Everyone's seen the subject lines in his or her inbox: "Chase Customer Service" or "EBay account suspension." The subject lines are meant to prompt you to action, using formal business language to get you to go to a website to confirm who you are, change your member settings, or for some other reason that involves your personal information. It may appear as correspondence from eBay, a credit card company, or even your bank.
But beware. These e-mails are not always as they appear, and taking action on them could cost you your identity.
Phishing for information
More and more frequently, these emails are phishing scams: e-mails characterized by the use of spam-like techniques to mass distribute fraudulent requests for information. The e-mails prompt unsuspecting users to go to a fraudulent websites to confirm personal information, update member settings, or something similar, in an effort to steal private information.
The Anti-Phishing Working Group, an industry association focused on monitoring and eliminating this form of identity theft, has received over 110,000 reports on phishing this year. A study by Gartner reports that from May 2004 to May 2005 about 1.2 million Americans were victims of phishing fraud, with a total loss of $929 million.
Defending yourself and your company against phishing scams requires that you and your employees recognize a few key traits these e-mails have in common, and set up safeguards to prevent falling victim.
First, phishing e-mails generally reveal a few tell-tales signs that they are not from a legitimate business's website, including:
- A large number of spelling errors,
- A salutation that addresses you as a "customer" or "member," not by your name,
- Links that are not the exact businesses' websites: google.xxxx.com, for example, and
- URLs that are only numbers after you click on a link, such as http://111.222.333.444, are likely fakes.
Second, an ounce of prevention can do a world of good when it comes to protecting your critical information.

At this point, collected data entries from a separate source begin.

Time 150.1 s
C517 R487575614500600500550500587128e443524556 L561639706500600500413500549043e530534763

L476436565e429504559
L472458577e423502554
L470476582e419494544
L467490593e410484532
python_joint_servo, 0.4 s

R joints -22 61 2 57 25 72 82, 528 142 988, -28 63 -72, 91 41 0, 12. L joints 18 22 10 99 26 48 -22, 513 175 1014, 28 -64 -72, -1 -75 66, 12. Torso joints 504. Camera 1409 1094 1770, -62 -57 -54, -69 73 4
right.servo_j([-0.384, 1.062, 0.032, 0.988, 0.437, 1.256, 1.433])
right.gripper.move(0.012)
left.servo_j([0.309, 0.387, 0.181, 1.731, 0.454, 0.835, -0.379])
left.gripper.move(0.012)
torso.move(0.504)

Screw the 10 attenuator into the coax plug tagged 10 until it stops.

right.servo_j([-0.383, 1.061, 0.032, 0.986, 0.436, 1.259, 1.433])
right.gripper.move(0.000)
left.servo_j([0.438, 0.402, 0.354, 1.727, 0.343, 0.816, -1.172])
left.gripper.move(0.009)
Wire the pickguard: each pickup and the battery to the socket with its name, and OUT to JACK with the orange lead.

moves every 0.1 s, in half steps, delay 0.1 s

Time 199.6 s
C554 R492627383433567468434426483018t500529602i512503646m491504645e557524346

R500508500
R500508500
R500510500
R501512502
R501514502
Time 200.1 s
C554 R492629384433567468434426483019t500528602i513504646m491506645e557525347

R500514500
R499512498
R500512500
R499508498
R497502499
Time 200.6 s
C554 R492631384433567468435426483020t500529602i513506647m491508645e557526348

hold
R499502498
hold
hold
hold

There are several ways you and your company can prevent falling victim:
- Never respond to e-mails requesting information or to verify information.
- Avoid filling in forms on websites when prompted to do so from an e-mail.
- Ignore e-mails with forms inside them.
- Use an e-mail program with robust spam blocking features to weed out phishing messages.
- If you believe a message may be legitimate, call up the company.
- Type in the company's homepage URL (obtained through a reputable search website) to verify problems.
- Have the latest security updates installed in your and your employees Web browsers.
- Employ optional browser plug-ins or toolbars to alert users that they are visiting a site reported to practice phishing.
The next threat
Phishing may be ubiquitous, but another scam, pharming, can do greater damage. It is similar to phishing, but rather than using some kind of e-mail lure, a hacker modifies a company's DNS software, so a user is directed to a copy of the website he or she is seeking. If pharming becomes ubiquitous, hundreds, even thousands, of users could give up personal information to criminals during routine of online-banking or similar actions.
Pharming and phishing share the same goal of redirecting an unsuspecting user to a fraudulent website, according to Joseph Steinberg, co-founder and CEO of Green Armor Solutions, a start-up selling visual cue software to help a user recognize an authentic site. Further, he adds, these techniques endanger not only financial institutions or hospitals, whose clients might have their identities stolen, but also any company with an internal online network of employees.
To protect businesses, their employees, and their clients from pharming attacks, Green Armor has developed a software that institutions use to help their websites' visitors determine that they are, in fact, at a legitimate website. Based on each different user's information, the software generates simple, unique visual signals, which fake sites cannot replicate, and which a user quickly comes to recognize as associated with the legitimate institution's website.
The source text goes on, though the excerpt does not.